Philanthropy Management Capstones
The following capstone projects are examples of the work conducted by students in the John Lewis Public Administration Program. Please visit the Center for Applied Research website to learn more about working with our students.
Strategic Evaluation and Impact Measurement for a Private Foundation
Author: Brandon Bourque
Description: This capstone project establishes a recommended framework for measuring and communicating the outcomes of its philanthropic investments at a private family foundation based in Los Angeles that is committed to advancing arts education, youth development, and social equity. Through internal stakeholder interviews, sector research on equitable evaluation practices, and application of the City Resilience Framework, three actionable strategies are offered: implementing a tiered impact measurement framework to align reporting expectations with grantee capacity; piloting a storytelling-based evaluation tool to capture qualitative and cultural outcomes; and co-developing success indicators with grantees to ensure evaluations reflect community-defined measures of success. Included in this project is a detailed logic model and phased implementation plan, providing the foundation with a roadmap to strengthen its impact measurement practices while centering equity, reducing grantee burden, and deepening learning across its portfolio.

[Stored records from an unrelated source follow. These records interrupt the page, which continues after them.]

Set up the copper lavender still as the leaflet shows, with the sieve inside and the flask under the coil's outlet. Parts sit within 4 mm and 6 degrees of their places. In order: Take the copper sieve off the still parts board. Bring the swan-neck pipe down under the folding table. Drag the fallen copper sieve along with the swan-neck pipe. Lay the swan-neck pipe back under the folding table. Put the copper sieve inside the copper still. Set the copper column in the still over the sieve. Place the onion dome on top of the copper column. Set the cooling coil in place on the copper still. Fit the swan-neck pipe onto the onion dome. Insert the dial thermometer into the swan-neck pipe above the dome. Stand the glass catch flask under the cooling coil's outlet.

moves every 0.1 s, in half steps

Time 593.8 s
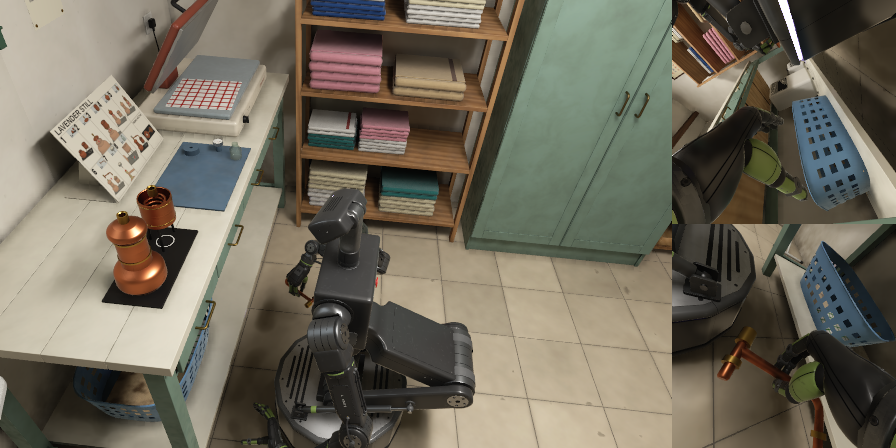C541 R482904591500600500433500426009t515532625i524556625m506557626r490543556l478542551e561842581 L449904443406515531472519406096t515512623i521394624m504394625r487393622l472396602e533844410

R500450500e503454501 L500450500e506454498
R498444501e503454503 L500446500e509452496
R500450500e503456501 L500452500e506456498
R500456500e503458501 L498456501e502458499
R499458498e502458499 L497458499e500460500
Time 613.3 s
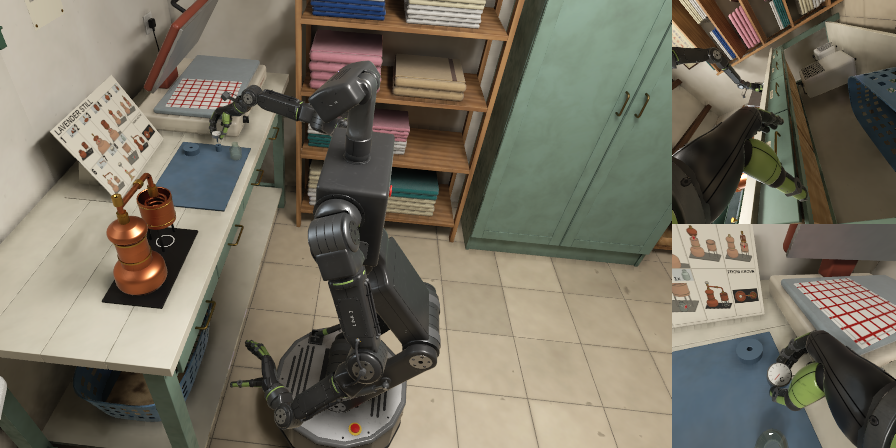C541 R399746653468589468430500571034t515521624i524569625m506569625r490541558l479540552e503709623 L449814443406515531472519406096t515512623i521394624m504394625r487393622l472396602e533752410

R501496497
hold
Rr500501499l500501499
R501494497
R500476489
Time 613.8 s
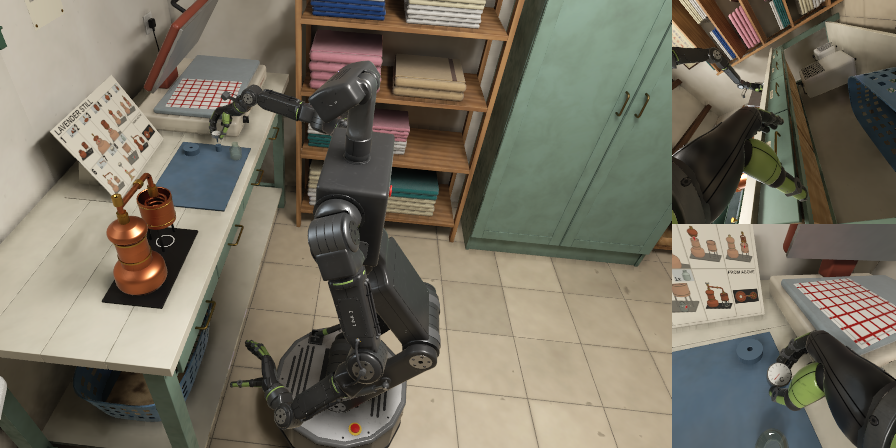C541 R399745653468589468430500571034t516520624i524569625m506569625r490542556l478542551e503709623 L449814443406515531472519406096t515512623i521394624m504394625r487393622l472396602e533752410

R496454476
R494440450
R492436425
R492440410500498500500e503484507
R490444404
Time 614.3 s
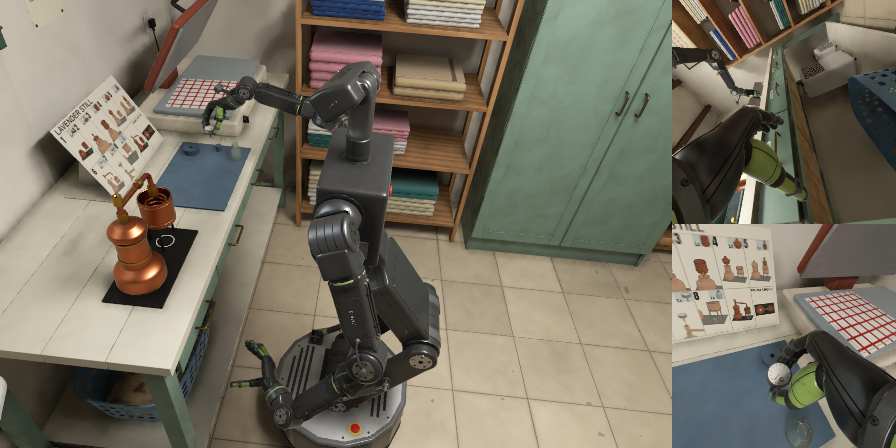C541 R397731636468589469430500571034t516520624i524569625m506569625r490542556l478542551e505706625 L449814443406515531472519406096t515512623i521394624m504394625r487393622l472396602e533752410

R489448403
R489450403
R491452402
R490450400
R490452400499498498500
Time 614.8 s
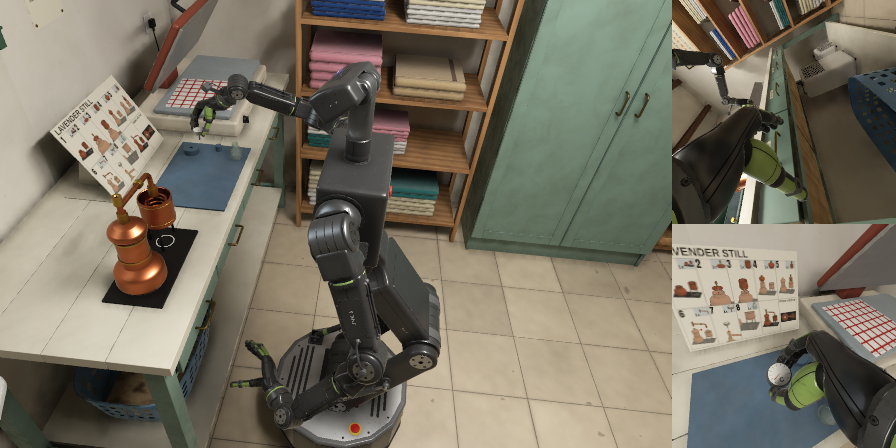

Orleans Parish Jail Population Management Initiative
Author: De'Anna LaVigne-Lawson
Host: Orleans Parish Sheriff's Office
Description: The Orleans Parish Sheriff's Office faces ongoing challenges in managing its jail population, resulting in chronic overcrowding, operational inefficiencies, and increased safety and health risks for both staff and incarcerated individuals. This capstone project offers recommendations for the mitigation of these challenges, advising development of real-time analytics dashboards, the use of pretrial risk assessment tools, and enhancement of interagency coordination. Included in this plan are a multi-phased implementation plan, projected fiscal impacts, and methods for funding initiatives. The anticipated outcomes include faster case processing, improved transparency, and more efficient resource allocation. . These reforms aim to create a just system that effectively addresses the needs of all community members through faster case processing, improved transparency, and efficient resource allocation.
Maximizing Executive Efficiency in a Small Nonprofit
Author: Jonathan Toups
Host: Angels’ Place
Description: All over the United States, executive directors play a critical and outsized role carrying out with limited resources the mission of their small community nonprofit organizations. The capstone project by Jonathan Toups researched practical and inexpensive ways executive director Mark Firmin can increase his effectiveness and efficiency to carry out Angels’ Place’s mission of providing support services to children with life-threatening illnesses and their families, including increasing the organization’s resource capacity, developing protocols for narrative storytelling, and implementing free and open-source digital and AI tools.